This decision made within 1 month from the date of its delivery to the appeal

Member meeting. The decision of the Member meeting is final.



(2) the social cooperative for members, who closed for the social cooperative

they perform the work in accordance with section 763, paragraph. 1 (a). (b)), accident insurance and

insurance legal liability for injury caused in the performance of this work

to third parties.



Restrictions on the management of social cooperatives



§ 765



The social cooperative shall not



and) issue bonds,



(b) to ensure the fulfilment of the obligations of the other) persons



(c)) be indefinitely liable partner companies or directly

or indirectly participate in the business of other persons, unless the Member

meetings of the social cooperatives by previous agreement,



(d)) to be a party to the Treaty on the quiet community and



e) convert, stop or propachtovat race or branch or their

part; This does not apply if the other party other social cooperative.



section 766



(1) the social cooperative may, if the statutes allow, split up

33% of your disposable earnings among its members.
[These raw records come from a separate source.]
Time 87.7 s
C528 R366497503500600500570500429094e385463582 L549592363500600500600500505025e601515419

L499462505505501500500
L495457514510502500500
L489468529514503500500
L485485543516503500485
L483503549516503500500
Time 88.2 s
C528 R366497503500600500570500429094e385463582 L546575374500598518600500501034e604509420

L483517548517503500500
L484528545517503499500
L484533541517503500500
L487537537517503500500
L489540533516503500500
(2) the distribution of the available profits referred to in paragraph 1 may be

proceed only after this part of the social cooperative make up the reserve

Fund and other funds retained profit, if established.



The settlement share in a social cooperative



§ 767



The settlement share is equal to the deposit obligation fulfilled to the Member

deposit. When the amount of the equity capital of the cooperative his basic

share capital, settlement shall be reduced proportionately.



Section 768



(1) the time limit for payment of the settlement share is 1 year from the date of demise

membership in a social team, do not specify a shorter period if the statutes.
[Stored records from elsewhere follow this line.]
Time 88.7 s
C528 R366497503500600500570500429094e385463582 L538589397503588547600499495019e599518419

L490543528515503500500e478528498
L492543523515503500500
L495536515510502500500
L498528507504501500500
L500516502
(2) Termination of membership shall lapse and the right social cooperatives to meet the

the deposit obligations.



Meeting of social cooperatives



section 769



(1) each Member of the social cooperatives, in the vote on membership meeting 1

voice.



(2) the statutes may specify that a member who is a natural person, can have up to

10% of all the votes cast in a social team, and a member that is a legal

a person can have up to 25% of all the votes cast in the social cooperative; the provisions of §

650, paragraph. 2 this does not prejudice.
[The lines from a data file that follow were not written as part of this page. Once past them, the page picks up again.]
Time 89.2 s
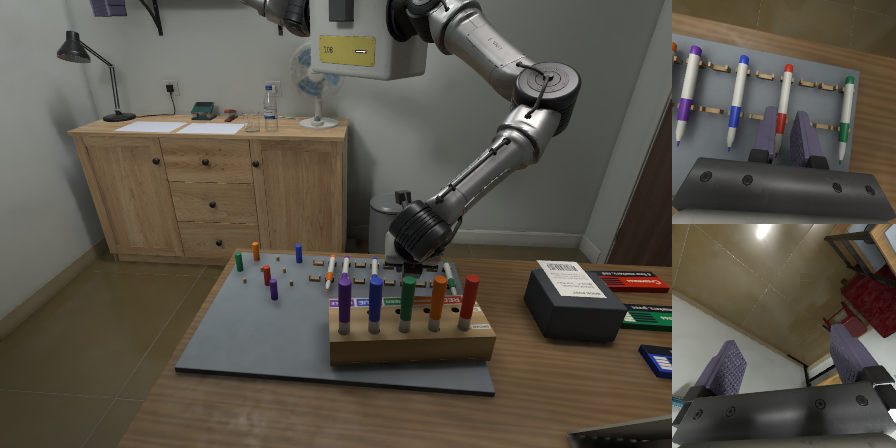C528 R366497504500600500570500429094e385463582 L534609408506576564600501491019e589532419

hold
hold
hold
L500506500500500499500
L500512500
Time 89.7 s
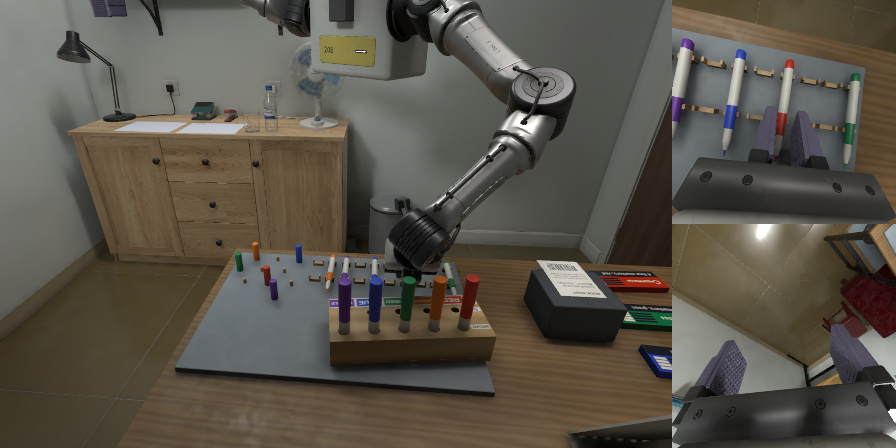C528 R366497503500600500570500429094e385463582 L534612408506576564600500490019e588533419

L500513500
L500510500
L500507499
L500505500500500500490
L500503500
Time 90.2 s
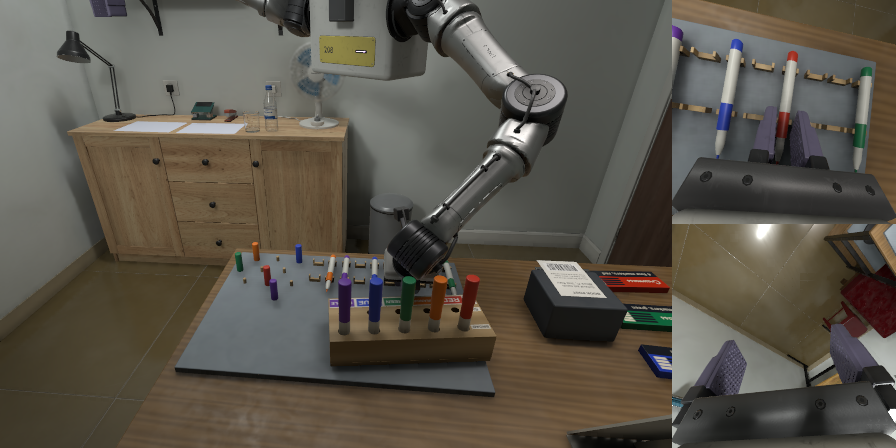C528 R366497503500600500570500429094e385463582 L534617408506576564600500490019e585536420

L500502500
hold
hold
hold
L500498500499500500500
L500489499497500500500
(3) in the social team of satisfying the housing needs of its members only

each Member has 1 vote.



section 770



(1) in a social cooperative is prohibited to decide on incremental Member

meetings.



(2) it is prohibited to establish social cooperative Assembly of delegates.



Cancellation and termination of the social cooperatives



§ 771



(1) the market share of the liquidation balance is equal to the deposit obligations fulfilled

a member of the deposit.



(2) the share of the liquidation balance shall be paid in cash.



(3) if the right of all members to satisfy, completely satisfy the fairly.



section 772



(1) the winding-up balance after the satisfaction of the rights of members to the payment of the share of the

winding-up balance falls under the decision of the Member meeting another

social cooperative, if the meeting agrees.



(2) if there is no social cooperative, that winding-up balance

adopted, falls village, in which the social cooperative being acquired their

registered office.



(3) another way of loading with winding-up balance is not allowed.



§ 773



The Court may, without an application by the social cooperative to cancel and order its

also, if the liquidation of the social cooperative



and) operates an activity that is in contravention of section 758,



(b)) shall be treated profitably in violation of § 766, and the statutes, or



(c)) does not meet under section 761 for longer than 12 months.



PART THE SECOND



FINAL AND TRANSITIONAL PROVISIONS



TITLE I OF THE



section 774



This law incorporates the relevant provisions of the European Union ^ 1).



TITLE II



THE PROVISIONS OF THE TRANSITIONAL



§ 775



This Act governs the rights and obligations arising from the day of its

efficiency.



section 776



(1) the obligation of publication of the information and facts provided for in this law is

true to their publication in a trade journal. Rules for the certification

and the management of the business of the journal shall be governed by the existing law.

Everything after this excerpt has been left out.